The most important of all patient rights is the right to informed choice, usually denoted as informed consent. Individual choice, including the right to refuse treatment (arguably, and ironically, the most honored patient right) is accepted and insisted on by individuals on both the right and the left of the political spectrum. That is one reason why it was so easy for the president to turn wearing a face mask in public into a political statement.
Another powerful patient right, this one inconsistent with treating health care as a market good, is the right to emergency care. By both common law and statute, people who arrive at a hospital emergency department suffering from a medical emergency have a legal right to be seen and treated. Virtually everyone in the health care debate is against watching people die on the streets (a small consolation). To the extent that this aversion is based on empathy, it is worth continuing to try to extend the right to emergency care to encompass the right to treatment of all conditions that cause serious suffering.
Confronting American Medicine
What makes our health care industry simultaneously crushingly expensive and sickeningly inept are four characteristics of American society that our health care industry mirrors: We are death denying, individualistic, technologically driven, and wasteful. Does this mean the pandemic has a silver lining? Perhaps we can now at least talk about death, put public health on par with individual medical care, recognize that we cannot rely on technology to save us (although our childlike faith that the pharmaceutical industry will find an effective vaccine soon suggests this faith will not easily be challenged), and stop wasting money on medicine that does not improve the quality of our lives. Perhaps. These are all conversations that are worth having.

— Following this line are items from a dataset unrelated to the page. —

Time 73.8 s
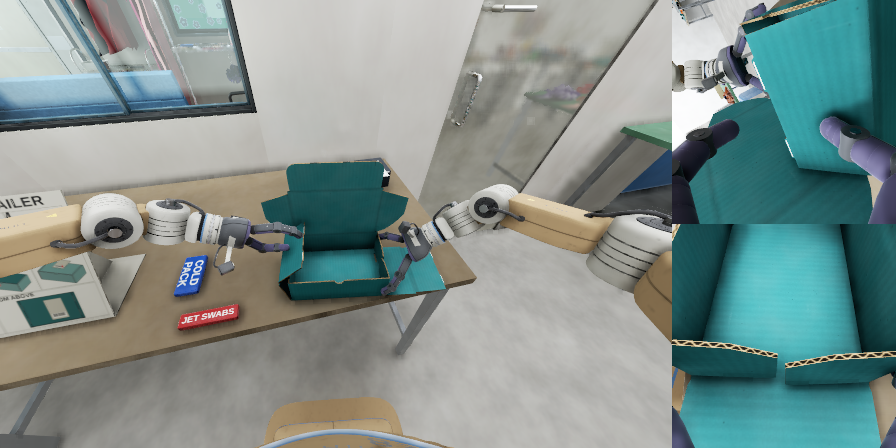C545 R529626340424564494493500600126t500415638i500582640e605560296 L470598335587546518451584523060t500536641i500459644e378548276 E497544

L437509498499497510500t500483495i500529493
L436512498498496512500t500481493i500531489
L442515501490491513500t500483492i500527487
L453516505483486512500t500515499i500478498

The Universal Declaration of Human Rights, which includes the right to health, imposes on governments the obligation to make the right to health a reality. In the United States, the language of the market has historically overwhelmed the language of human rights, especially the right to health—which has been deformed into the right to accumulate and retain wealth in an increasingly unequal, unfair, and lethal society.

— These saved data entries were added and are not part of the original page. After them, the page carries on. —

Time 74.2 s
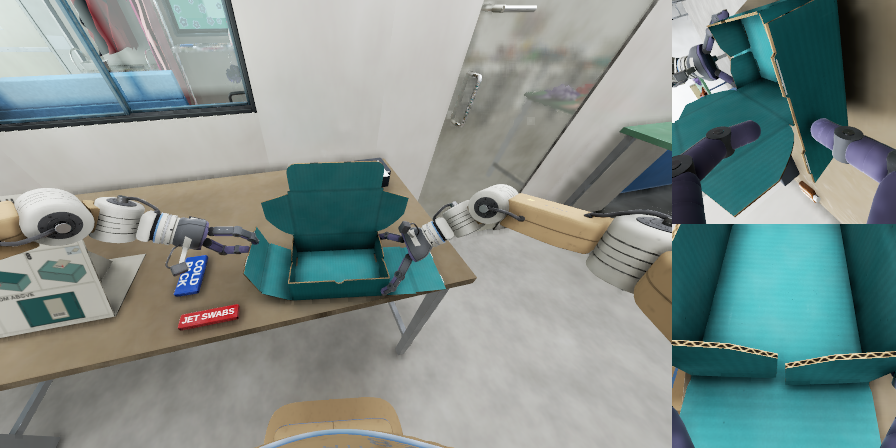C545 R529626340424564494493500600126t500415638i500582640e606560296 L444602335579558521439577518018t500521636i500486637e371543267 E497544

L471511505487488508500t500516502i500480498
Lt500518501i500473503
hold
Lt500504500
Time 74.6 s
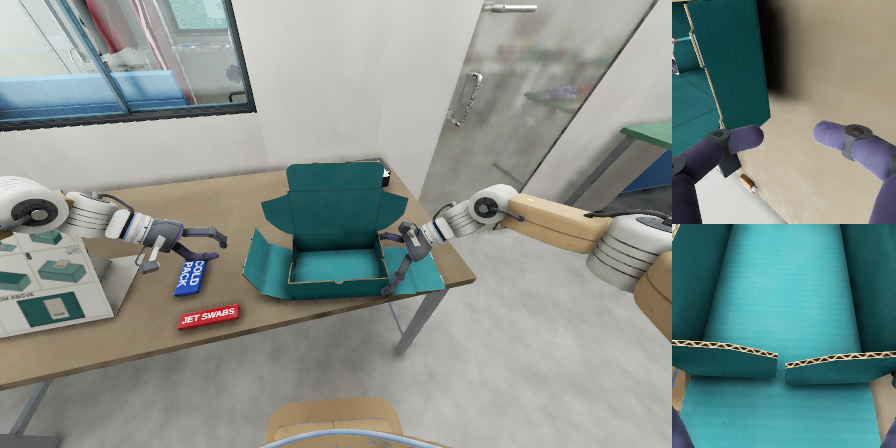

Reforming a corrupt health care system and redistributing income to provide quality care to all, regardless of ability to pay, race, gender, or religion, or any other characteristic used to discriminate, will be no easy task. In the midst of the worst global pandemic in a century, and a continuing epidemic of racism, there is at least some reason to believe that the duality of human rights and health may emerge as a more powerful pair than rights and money. The challenge, as Bob Dylan put it to describe his Frankenstein-like project to build a new version of his former girlfriend from dead body parts: Our new health care industry must be constructed “with decency and common sense” (from “My Own Version of You,” 2020).